そして、そう思わせてくれた彼の一番近くに
「中牟田さん……」
「栞……やろ?」
「栞……ちゃん」
「まぁ、許しちゃろ(笑)」
「それで……僕のことも〈かなた〉って、呼んでくれるの?」
彼が私の顔を恥ずかしそうにしながらも覗き込んできた。
私は先程まで自分で焼(妬)いていた全く甘味のない、やたらと歯にこびりつく梅ヶ枝餅のことなどはすっかりと忘れて、彼のその表情にキュンとしつつ、とっても心が温かくなるのを感じる。
「ううん。
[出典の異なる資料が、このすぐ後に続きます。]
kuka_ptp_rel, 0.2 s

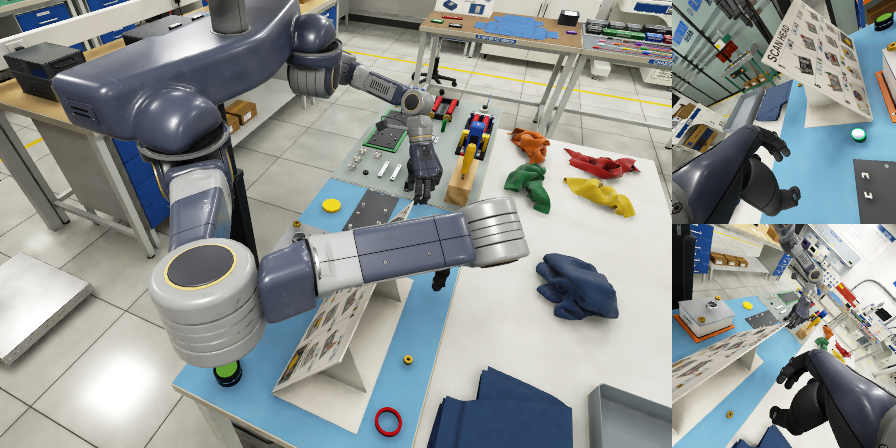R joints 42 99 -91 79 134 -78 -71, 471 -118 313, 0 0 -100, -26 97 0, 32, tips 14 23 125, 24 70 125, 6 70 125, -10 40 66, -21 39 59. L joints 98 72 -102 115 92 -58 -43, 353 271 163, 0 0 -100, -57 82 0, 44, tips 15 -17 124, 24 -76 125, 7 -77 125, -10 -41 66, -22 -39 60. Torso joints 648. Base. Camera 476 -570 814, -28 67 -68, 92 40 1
君のことは、今まで通り【君】、ばい!」
「ずるいなぁ~~(苦笑)」
「細かいこと気にしたらいかんよ? 私の彼氏は、懐の深か人にならんとね♪」
「頑張ってみる~~(笑)」
彼と打ち解けていく感覚に、幸せ過ぎて溶けてしまいそうだ……。
こんな気持ちになるなんて、思ってもみなかった。
『ぁ……(笑)』
私が嬉しさの中に恥ずかしさを伴って顔を背けると、久しぶりにあのお婆さんがお稲荷さんに手を合わせているところを見かける。
少しだけ、背中が丸くなっただろうか?
それでも元気そうな姿が見れて、私はそのことについてもほっこりとした気持ちになる。
「壁打ち……せん?」
彼の瞳に自分を映してそう言った。
「うん! やろう!!」
彼の笑顔が、いつもと違って見える。
何か、新しい自分を見つけたような、そんな笑顔だった。
多分きっと、私にも言えることなんだろうと思う。
『大切にしたい――』
私は強く、そう願った。
「――!?」
彼はすっと立ち上がると、私にそっと、力強く手を差し伸べてくれる。
「……♪」
私はその優しさに溢れる手を迷うことなく真っ直ぐに受け入れて、恥じらう気持ちをこれからの一歩とするように、しっかりと掴んで立ち上がる。
「……」
山笠以来の彼のその手は、少しだけ逞しく、大人になっているような気がした。
「次の試合までに、スマッシュばきっちりと教えてよ?(笑)」
「うん! でもその前に、ラリーね♪」
「よかよぉ~♪」
そうして私達は壁打ち場へと入り、そして横並びに立って、壁に向かってお互い相手の方へと、丁寧にボールをコントロールしていった――。